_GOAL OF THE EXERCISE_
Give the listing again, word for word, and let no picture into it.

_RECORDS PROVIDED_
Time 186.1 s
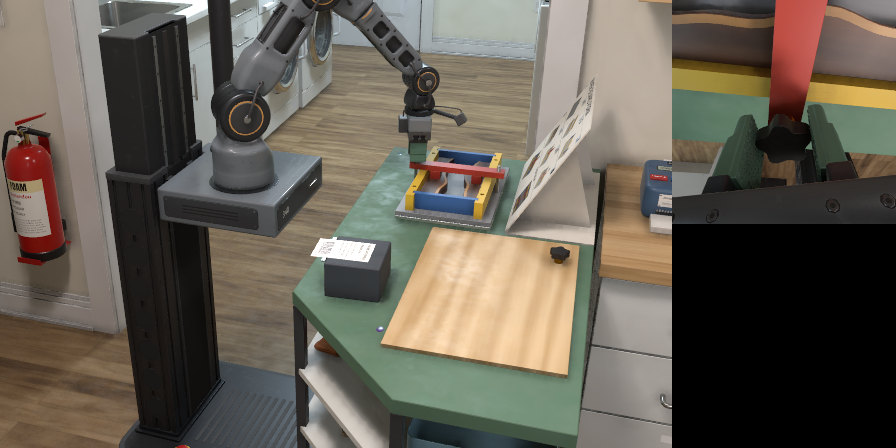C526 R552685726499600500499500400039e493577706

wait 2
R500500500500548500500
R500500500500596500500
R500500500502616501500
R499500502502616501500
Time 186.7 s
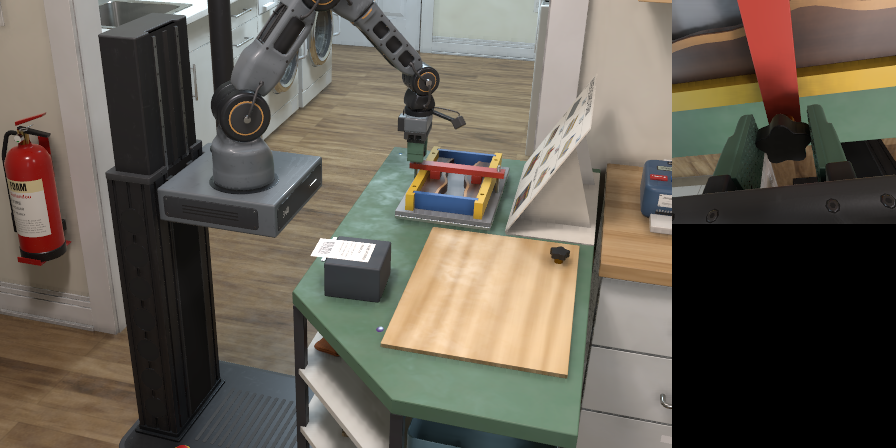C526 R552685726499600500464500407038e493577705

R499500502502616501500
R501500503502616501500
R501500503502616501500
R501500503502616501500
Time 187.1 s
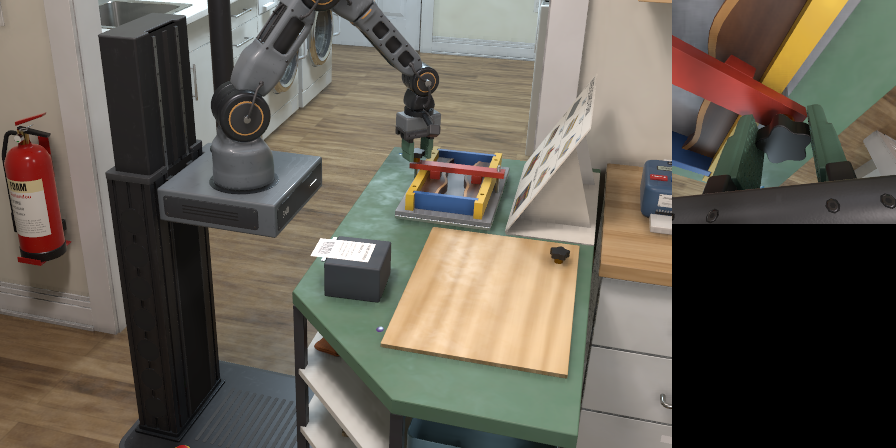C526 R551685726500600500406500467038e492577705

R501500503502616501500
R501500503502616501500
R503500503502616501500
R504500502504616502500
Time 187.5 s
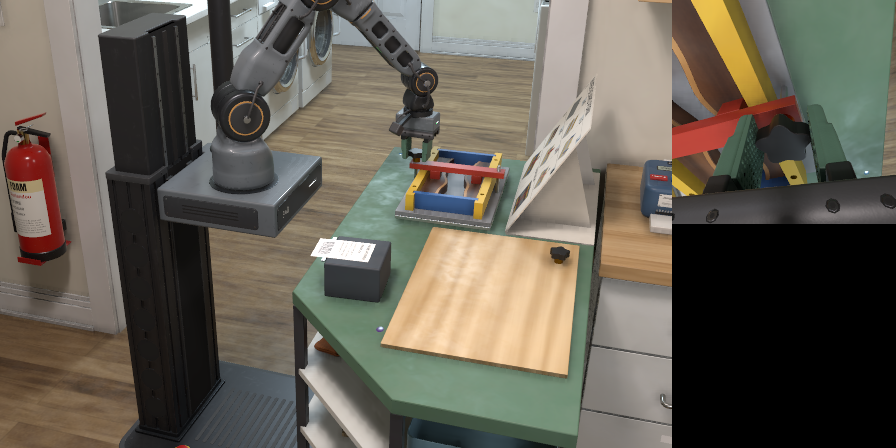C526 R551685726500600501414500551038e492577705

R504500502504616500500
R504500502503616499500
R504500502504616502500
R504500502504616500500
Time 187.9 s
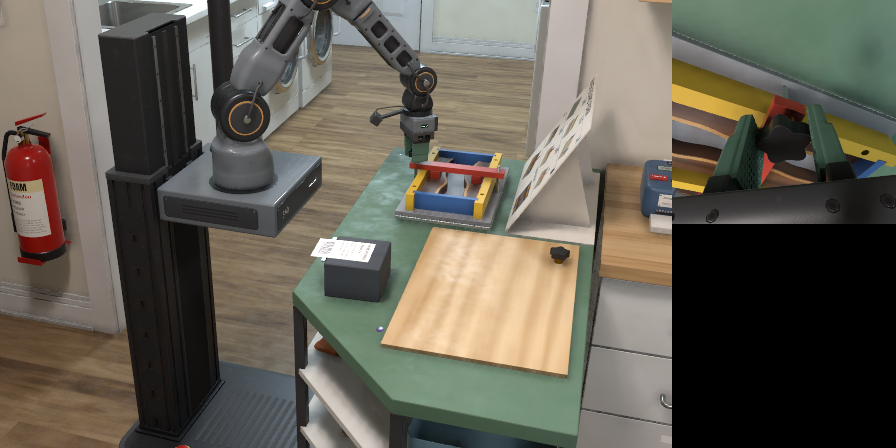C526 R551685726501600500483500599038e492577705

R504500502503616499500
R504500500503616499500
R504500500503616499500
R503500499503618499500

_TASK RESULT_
Time 186.1 s
C526 R552685726499600500499500400039e493577706

wait 2
R500500500500548500500
R500500500500596500500
R500500500502616501500
R499500502502616501500
Time 186.7 s
C526 R552685726499600500464500407038e493577705

R499500502502616501500
R501500503502616501500
R501500503502616501500
R501500503502616501500
Time 187.1 s
C526 R551685726500600500406500467038e492577705

R501500503502616501500
R501500503502616501500
R503500503502616501500
R504500502504616502500
Time 187.5 s
C526 R551685726500600501414500551038e492577705

R504500502504616500500
R504500502503616499500
R504500502504616502500
R504500502504616500500
Time 187.9 s
C526 R551685726501600500483500599038e492577705

R504500502503616499500
R504500500503616499500
R504500500503616499500
R503500499503618499500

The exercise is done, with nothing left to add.